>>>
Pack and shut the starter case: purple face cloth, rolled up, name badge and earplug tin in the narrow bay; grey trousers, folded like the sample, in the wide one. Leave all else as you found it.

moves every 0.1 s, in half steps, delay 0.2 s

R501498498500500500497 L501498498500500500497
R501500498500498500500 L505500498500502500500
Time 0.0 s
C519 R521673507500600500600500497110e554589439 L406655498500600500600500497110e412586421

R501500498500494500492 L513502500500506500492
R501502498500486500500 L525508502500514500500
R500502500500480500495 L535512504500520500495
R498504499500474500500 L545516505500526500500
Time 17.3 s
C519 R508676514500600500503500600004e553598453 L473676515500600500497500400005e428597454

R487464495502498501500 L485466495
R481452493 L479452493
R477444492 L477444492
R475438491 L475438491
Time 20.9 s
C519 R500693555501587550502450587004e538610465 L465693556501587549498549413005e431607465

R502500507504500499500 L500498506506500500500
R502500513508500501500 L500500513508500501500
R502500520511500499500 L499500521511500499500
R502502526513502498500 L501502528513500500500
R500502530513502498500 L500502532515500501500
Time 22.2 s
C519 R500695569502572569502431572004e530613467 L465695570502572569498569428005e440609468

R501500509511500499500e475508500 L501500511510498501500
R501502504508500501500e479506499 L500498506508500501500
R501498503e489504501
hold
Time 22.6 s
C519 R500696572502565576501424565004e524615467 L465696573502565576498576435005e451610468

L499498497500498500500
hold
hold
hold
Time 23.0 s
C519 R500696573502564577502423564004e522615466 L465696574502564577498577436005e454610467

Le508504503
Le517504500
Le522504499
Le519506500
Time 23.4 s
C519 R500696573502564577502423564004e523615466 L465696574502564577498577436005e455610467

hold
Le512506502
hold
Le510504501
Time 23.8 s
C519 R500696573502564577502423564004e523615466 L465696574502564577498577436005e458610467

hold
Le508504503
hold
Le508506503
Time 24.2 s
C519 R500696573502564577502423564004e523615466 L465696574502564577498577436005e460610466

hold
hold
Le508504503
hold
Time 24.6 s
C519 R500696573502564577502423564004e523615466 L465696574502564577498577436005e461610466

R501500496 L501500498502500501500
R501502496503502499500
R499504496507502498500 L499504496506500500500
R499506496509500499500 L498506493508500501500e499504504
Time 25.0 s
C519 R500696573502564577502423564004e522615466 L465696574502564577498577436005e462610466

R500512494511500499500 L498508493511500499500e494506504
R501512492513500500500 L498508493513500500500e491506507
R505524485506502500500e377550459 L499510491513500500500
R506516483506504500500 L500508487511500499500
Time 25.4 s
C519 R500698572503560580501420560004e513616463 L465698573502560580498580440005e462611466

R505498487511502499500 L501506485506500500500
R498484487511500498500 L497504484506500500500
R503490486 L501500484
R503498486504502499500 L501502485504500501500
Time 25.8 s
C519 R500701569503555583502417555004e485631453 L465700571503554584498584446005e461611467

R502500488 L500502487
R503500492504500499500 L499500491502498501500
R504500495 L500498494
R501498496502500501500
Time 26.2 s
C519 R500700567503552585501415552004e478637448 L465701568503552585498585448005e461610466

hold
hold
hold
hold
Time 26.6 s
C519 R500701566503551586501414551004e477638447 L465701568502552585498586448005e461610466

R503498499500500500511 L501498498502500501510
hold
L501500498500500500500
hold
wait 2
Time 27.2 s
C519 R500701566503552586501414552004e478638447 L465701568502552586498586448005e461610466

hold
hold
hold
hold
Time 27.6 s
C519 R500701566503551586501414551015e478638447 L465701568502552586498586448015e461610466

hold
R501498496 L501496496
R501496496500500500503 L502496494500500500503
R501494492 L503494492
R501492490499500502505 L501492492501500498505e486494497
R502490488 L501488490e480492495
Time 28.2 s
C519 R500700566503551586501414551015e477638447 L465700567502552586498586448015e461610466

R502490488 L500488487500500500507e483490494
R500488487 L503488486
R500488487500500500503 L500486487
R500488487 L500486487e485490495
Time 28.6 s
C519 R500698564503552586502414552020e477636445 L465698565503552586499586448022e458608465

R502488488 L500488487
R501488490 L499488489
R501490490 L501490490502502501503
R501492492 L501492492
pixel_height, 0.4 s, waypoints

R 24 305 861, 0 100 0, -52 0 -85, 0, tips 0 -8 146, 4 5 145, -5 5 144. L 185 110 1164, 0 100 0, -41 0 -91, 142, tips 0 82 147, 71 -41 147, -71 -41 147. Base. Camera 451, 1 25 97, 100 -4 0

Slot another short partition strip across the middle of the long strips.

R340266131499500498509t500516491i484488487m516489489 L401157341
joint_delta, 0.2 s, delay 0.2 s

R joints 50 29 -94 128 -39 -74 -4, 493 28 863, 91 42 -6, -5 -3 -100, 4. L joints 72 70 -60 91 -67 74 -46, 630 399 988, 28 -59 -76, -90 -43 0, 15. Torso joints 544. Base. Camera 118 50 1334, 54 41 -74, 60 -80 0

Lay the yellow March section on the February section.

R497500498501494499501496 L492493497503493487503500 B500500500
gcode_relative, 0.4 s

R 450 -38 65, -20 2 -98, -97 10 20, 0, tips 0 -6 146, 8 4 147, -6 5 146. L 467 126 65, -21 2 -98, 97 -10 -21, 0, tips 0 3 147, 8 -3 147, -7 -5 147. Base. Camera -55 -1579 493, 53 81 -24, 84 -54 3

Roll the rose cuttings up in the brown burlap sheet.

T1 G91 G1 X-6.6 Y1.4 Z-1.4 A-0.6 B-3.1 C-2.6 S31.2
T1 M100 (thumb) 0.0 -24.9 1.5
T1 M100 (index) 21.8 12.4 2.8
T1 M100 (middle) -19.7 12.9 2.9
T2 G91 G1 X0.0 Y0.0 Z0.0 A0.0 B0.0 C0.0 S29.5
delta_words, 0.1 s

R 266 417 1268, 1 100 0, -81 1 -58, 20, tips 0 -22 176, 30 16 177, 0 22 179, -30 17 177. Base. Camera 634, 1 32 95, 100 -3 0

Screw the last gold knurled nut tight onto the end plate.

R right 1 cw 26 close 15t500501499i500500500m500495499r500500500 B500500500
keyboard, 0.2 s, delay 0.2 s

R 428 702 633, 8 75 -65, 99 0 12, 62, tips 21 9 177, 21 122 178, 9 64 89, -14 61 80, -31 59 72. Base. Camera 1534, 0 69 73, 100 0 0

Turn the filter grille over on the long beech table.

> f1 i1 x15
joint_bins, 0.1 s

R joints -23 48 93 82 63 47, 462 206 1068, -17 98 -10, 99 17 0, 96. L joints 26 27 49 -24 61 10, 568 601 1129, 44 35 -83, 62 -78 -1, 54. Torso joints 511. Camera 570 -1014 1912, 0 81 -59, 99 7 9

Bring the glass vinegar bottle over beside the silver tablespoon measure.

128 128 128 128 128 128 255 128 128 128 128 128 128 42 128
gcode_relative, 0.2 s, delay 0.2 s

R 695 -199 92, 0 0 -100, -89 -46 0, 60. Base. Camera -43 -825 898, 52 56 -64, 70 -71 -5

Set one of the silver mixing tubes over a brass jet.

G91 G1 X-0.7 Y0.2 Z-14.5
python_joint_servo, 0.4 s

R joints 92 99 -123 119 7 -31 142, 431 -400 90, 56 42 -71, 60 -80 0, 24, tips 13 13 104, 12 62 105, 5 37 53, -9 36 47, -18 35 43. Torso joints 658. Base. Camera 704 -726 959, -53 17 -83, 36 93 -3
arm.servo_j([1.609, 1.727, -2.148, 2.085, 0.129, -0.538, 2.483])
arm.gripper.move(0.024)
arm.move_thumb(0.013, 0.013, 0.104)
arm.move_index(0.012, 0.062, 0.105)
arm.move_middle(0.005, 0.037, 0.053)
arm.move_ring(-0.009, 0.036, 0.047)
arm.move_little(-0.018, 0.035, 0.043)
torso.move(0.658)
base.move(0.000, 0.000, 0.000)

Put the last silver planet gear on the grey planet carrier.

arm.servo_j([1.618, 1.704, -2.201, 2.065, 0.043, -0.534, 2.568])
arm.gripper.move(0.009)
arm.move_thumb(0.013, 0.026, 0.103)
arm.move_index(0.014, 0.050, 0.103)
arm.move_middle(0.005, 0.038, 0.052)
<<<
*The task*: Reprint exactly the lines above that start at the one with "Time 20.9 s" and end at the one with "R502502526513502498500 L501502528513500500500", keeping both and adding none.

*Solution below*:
Time 20.9 s
C519 R500693555501587550502450587004e538610465 L465693556501587549498549413005e431607465

R502500507504500499500 L500498506506500500500
R502500513508500501500 L500500513508500501500
R502500520511500499500 L499500521511500499500
R502502526513502498500 L501502528513500500500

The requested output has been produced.